In 2018, the company’s revenue was £3.7m – buoyed by a major African event it organised on behalf of Egypt’s government which alone brought in revenue worth £1m. With the government no longer hosting that event in 2019, IC Publications’ revenue dipped to £2.8m. It is now projecting £2.2m for this year due to Covid-19 with publishing and events hit especially hard, but other areas growing.

More important, however, is rising profitability as a result of recent refocusing onto core strengths and rationalisation – such as the decision to move French content out of regular print by making it solely available online, with bespoke reports and other content available in French as needed.

Looking ahead, Ben Yedder is hopeful over the longer-term, given the fundamentals are there - with efforts to build economies further, the new solutions needed, the global rethink of the model for business growth now underway, the drive towards greater sustainability, equality and shared prosperity, and the further potential of Africa’s growth. Yet when it comes to the short to mid-term, he remains understandably cautious.

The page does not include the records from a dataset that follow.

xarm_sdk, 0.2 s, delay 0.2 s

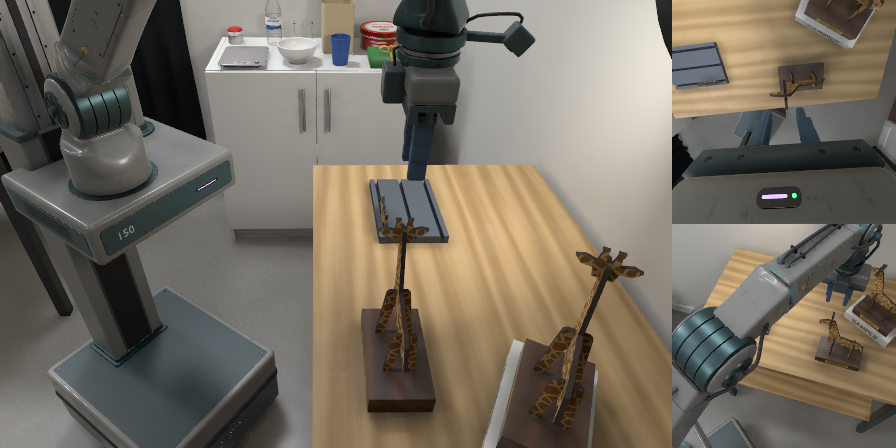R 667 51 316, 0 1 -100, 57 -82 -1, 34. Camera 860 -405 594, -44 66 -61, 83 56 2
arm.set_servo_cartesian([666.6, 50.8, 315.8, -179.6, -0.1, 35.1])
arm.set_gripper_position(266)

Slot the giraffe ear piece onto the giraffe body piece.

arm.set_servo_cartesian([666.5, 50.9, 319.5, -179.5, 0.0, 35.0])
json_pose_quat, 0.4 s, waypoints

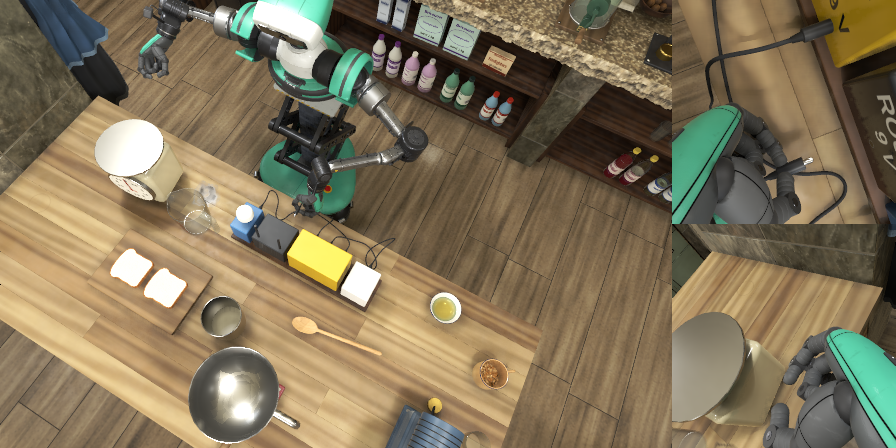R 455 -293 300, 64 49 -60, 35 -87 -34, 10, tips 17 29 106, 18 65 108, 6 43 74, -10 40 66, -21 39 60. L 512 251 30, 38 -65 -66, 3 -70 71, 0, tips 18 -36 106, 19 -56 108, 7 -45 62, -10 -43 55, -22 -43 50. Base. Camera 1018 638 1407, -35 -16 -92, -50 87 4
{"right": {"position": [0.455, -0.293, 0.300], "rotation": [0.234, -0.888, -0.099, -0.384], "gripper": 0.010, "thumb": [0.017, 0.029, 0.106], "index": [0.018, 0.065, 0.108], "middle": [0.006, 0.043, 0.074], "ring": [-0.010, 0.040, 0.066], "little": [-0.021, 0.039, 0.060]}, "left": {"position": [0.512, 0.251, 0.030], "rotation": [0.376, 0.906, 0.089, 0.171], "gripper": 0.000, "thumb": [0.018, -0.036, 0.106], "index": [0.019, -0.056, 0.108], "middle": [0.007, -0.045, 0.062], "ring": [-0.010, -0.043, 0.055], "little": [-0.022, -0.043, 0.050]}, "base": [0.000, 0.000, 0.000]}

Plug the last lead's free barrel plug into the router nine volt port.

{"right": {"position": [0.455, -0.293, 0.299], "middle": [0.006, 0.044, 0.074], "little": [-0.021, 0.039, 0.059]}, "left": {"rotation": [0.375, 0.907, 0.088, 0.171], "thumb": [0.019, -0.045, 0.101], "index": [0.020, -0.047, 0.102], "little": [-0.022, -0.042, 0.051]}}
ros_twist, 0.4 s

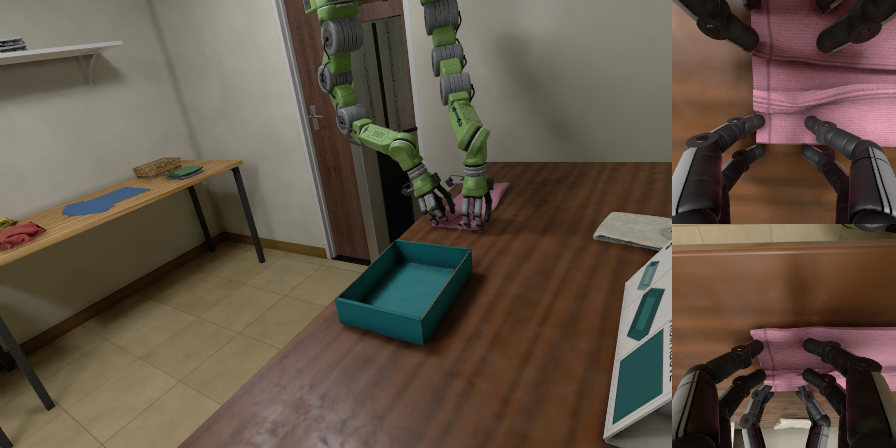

“The possibility of deep recession in a number of African countries due to Covid-19 is an obvious worry along with associated issues such as lack of exchange, which means pressure to shed staff and reduce costs. Next year is very unpredictable, very uncertain,” he says.

In response, IC Publications’ focus is on building its pipeline of business and being more flexible and present – by speaking to more people, by striking more commercial partnerships, and by capitalising on what Ben Yedder calls “the social capital” the business has built over many years.

“It won’t be easy with everyone working by phone or videoconference and doing business remotely. I’m worried the economic shock is about to hit now. And if there’s a second (virus) wave, we are likely to see the closure of national boarders,” he observes.

But while these are all threats, the fundamentals are still strong.

“Economies need to be re-built. New solutions need to be found. A global re-think of the model for growth is underway and will continue – towards greater sustainability, equality and shared prosperity,” Ben Yedder adds. “With all this going on, people will still want and need information and reliable content. The opportunity is still there.”

Our opportunity is in servicing both the multinationals and the nationals for their content, information and communications needs.